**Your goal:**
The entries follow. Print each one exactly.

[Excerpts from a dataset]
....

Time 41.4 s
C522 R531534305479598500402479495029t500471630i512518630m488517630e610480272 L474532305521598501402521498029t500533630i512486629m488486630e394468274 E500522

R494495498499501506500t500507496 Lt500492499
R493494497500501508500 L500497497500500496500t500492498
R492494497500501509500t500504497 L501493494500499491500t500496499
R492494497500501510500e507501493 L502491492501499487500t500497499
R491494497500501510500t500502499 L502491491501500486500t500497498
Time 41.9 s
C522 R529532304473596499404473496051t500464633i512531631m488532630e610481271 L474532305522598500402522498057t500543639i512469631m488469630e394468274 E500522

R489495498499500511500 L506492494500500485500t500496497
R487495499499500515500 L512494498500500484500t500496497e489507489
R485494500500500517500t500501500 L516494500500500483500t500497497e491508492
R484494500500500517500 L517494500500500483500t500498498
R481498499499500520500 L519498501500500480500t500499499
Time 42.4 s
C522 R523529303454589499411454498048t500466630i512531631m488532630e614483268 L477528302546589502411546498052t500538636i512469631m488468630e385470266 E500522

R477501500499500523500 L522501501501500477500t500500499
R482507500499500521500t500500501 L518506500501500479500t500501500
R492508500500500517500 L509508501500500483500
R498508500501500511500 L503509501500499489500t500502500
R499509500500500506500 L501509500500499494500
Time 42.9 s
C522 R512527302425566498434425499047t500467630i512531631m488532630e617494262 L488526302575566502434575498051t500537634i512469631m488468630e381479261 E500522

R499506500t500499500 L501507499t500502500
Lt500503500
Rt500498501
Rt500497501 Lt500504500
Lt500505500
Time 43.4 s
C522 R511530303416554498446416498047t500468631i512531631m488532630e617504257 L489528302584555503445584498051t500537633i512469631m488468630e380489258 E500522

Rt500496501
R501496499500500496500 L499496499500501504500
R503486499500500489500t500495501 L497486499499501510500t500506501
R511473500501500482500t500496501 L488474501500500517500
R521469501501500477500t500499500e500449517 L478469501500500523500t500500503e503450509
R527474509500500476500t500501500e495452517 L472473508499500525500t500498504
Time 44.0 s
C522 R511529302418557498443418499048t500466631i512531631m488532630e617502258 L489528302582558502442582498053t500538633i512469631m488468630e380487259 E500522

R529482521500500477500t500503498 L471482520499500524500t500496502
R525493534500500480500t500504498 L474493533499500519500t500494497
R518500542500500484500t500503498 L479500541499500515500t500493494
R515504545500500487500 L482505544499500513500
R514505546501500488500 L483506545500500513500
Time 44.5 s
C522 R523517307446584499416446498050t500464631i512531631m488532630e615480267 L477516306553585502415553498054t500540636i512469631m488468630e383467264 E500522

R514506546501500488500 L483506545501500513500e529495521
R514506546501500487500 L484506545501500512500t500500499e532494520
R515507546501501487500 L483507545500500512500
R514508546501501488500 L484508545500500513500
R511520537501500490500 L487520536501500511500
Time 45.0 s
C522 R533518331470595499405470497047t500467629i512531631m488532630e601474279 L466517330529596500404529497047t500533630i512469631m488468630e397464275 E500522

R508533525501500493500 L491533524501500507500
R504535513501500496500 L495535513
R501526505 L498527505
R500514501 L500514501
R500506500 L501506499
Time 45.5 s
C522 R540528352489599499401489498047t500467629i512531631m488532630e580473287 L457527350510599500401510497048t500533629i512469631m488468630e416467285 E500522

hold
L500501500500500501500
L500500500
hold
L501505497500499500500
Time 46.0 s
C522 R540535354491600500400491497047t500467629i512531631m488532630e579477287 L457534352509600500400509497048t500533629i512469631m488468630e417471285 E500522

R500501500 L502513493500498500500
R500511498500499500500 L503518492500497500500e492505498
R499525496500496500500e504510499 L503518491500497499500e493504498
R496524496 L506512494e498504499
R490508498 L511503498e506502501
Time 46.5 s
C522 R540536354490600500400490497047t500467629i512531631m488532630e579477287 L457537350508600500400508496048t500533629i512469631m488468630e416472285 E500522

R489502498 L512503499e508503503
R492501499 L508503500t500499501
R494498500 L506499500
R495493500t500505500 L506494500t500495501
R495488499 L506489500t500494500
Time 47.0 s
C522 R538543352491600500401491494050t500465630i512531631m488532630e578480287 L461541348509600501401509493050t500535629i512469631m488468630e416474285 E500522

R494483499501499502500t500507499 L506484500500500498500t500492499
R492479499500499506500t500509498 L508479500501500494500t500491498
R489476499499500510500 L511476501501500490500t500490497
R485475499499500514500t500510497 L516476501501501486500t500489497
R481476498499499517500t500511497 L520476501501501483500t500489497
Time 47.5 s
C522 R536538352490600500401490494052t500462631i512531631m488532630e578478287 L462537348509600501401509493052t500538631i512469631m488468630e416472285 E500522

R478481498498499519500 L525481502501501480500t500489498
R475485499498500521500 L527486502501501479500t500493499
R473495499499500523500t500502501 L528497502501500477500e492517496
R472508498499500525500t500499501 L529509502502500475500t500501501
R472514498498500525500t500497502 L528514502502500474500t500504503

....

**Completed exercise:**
Time 41.4 s
C522 R531534305479598500402479495029t500471630i512518630m488517630e610480272 L474532305521598501402521498029t500533630i512486629m488486630e394468274 E500522

R494495498499501506500t500507496 Lt500492499
R493494497500501508500 L500497497500500496500t500492498
R492494497500501509500t500504497 L501493494500499491500t500496499
R492494497500501510500e507501493 L502491492501499487500t500497499
R491494497500501510500t500502499 L502491491501500486500t500497498
Time 41.9 s
C522 R529532304473596499404473496051t500464633i512531631m488532630e610481271 L474532305522598500402522498057t500543639i512469631m488469630e394468274 E500522

R489495498499500511500 L506492494500500485500t500496497
R487495499499500515500 L512494498500500484500t500496497e489507489
R485494500500500517500t500501500 L516494500500500483500t500497497e491508492
R484494500500500517500 L517494500500500483500t500498498
R481498499499500520500 L519498501500500480500t500499499
Time 42.4 s
C522 R523529303454589499411454498048t500466630i512531631m488532630e614483268 L477528302546589502411546498052t500538636i512469631m488468630e385470266 E500522

R477501500499500523500 L522501501501500477500t500500499
R482507500499500521500t500500501 L518506500501500479500t500501500
R492508500500500517500 L509508501500500483500
R498508500501500511500 L503509501500499489500t500502500
R499509500500500506500 L501509500500499494500
Time 42.9 s
C522 R512527302425566498434425499047t500467630i512531631m488532630e617494262 L488526302575566502434575498051t500537634i512469631m488468630e381479261 E500522

R499506500t500499500 L501507499t500502500
Lt500503500
Rt500498501
Rt500497501 Lt500504500
Lt500505500
Time 43.4 s
C522 R511530303416554498446416498047t500468631i512531631m488532630e617504257 L489528302584555503445584498051t500537633i512469631m488468630e380489258 E500522

Rt500496501
R501496499500500496500 L499496499500501504500
R503486499500500489500t500495501 L497486499499501510500t500506501
R511473500501500482500t500496501 L488474501500500517500
R521469501501500477500t500499500e500449517 L478469501500500523500t500500503e503450509
R527474509500500476500t500501500e495452517 L472473508499500525500t500498504
Time 44.0 s
C522 R511529302418557498443418499048t500466631i512531631m488532630e617502258 L489528302582558502442582498053t500538633i512469631m488468630e380487259 E500522

R529482521500500477500t500503498 L471482520499500524500t500496502
R525493534500500480500t500504498 L474493533499500519500t500494497
R518500542500500484500t500503498 L479500541499500515500t500493494
R515504545500500487500 L482505544499500513500
R514505546501500488500 L483506545500500513500
Time 44.5 s
C522 R523517307446584499416446498050t500464631i512531631m488532630e615480267 L477516306553585502415553498054t500540636i512469631m488468630e383467264 E500522

R514506546501500488500 L483506545501500513500e529495521
R514506546501500487500 L484506545501500512500t500500499e532494520
R515507546501501487500 L483507545500500512500
R514508546501501488500 L484508545500500513500
R511520537501500490500 L487520536501500511500
Time 45.0 s
C522 R533518331470595499405470497047t500467629i512531631m488532630e601474279 L466517330529596500404529497047t500533630i512469631m488468630e397464275 E500522

R508533525501500493500 L491533524501500507500
R504535513501500496500 L495535513
R501526505 L498527505
R500514501 L500514501
R500506500 L501506499
Time 45.5 s
C522 R540528352489599499401489498047t500467629i512531631m488532630e580473287 L457527350510599500401510497048t500533629i512469631m488468630e416467285 E500522

hold
L500501500500500501500
L500500500
hold
L501505497500499500500
Time 46.0 s
C522 R540535354491600500400491497047t500467629i512531631m488532630e579477287 L457534352509600500400509497048t500533629i512469631m488468630e417471285 E500522

R500501500 L502513493500498500500
R500511498500499500500 L503518492500497500500e492505498
R499525496500496500500e504510499 L503518491500497499500e493504498
R496524496 L506512494e498504499
R490508498 L511503498e506502501
Time 46.5 s
C522 R540536354490600500400490497047t500467629i512531631m488532630e579477287 L457537350508600500400508496048t500533629i512469631m488468630e416472285 E500522

R489502498 L512503499e508503503
R492501499 L508503500t500499501
R494498500 L506499500
R495493500t500505500 L506494500t500495501
R495488499 L506489500t500494500
Time 47.0 s
C522 R538543352491600500401491494050t500465630i512531631m488532630e578480287 L461541348509600501401509493050t500535629i512469631m488468630e416474285 E500522

R494483499501499502500t500507499 L506484500500500498500t500492499
R492479499500499506500t500509498 L508479500501500494500t500491498
R489476499499500510500 L511476501501500490500t500490497
R485475499499500514500t500510497 L516476501501501486500t500489497
R481476498499499517500t500511497 L520476501501501483500t500489497
Time 47.5 s
C522 R536538352490600500401490494052t500462631i512531631m488532630e578478287 L462537348509600501401509493052t500538631i512469631m488468630e416472285 E500522

R478481498498499519500 L525481502501501480500t500489498
R475485499498500521500 L527486502501501479500t500493499
R473495499499500523500t500502501 L528497502501500477500e492517496
R472508498499500525500t500499501 L529509502502500475500t500501501
R472514498498500525500t500497502 L528514502502500474500t500504503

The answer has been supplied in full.